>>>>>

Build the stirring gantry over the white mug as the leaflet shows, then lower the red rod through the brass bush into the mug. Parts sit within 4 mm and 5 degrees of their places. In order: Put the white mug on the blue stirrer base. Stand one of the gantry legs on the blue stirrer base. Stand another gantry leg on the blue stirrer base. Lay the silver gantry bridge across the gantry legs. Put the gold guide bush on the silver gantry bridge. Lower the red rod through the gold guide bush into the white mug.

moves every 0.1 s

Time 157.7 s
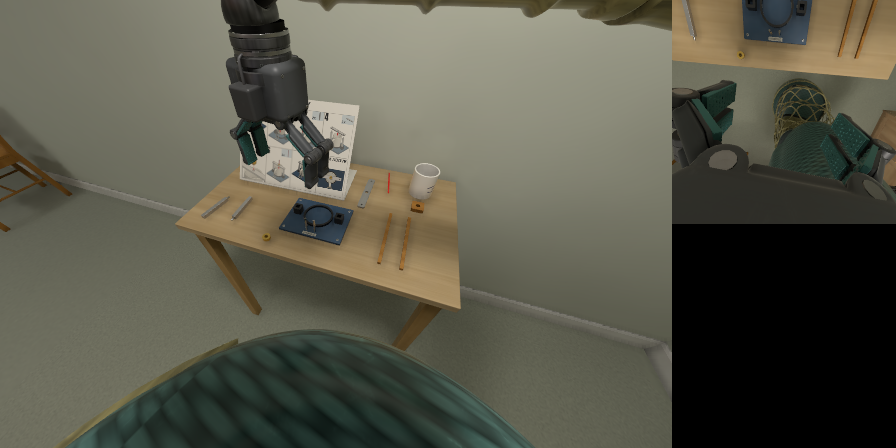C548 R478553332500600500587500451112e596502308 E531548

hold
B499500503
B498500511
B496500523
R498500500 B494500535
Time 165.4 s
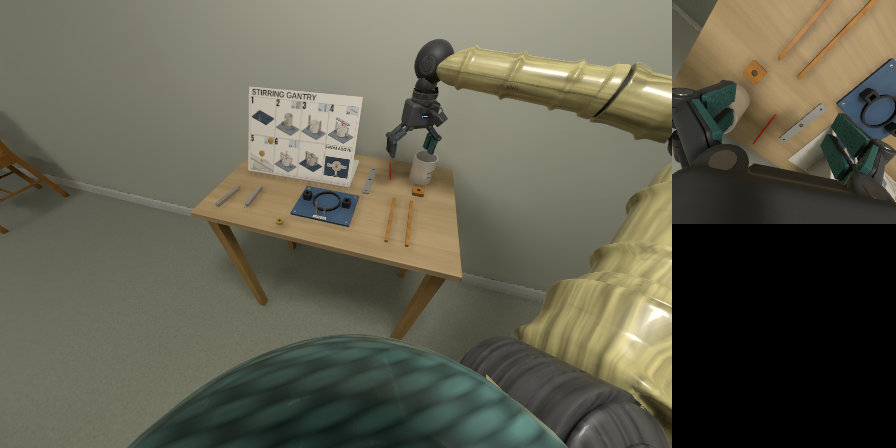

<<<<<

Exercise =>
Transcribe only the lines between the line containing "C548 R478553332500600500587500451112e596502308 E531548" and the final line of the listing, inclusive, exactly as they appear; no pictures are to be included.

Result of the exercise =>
C548 R478553332500600500587500451112e596502308 E531548

hold
B499500503
B498500511
B496500523
R498500500 B494500535
Time 165.4 s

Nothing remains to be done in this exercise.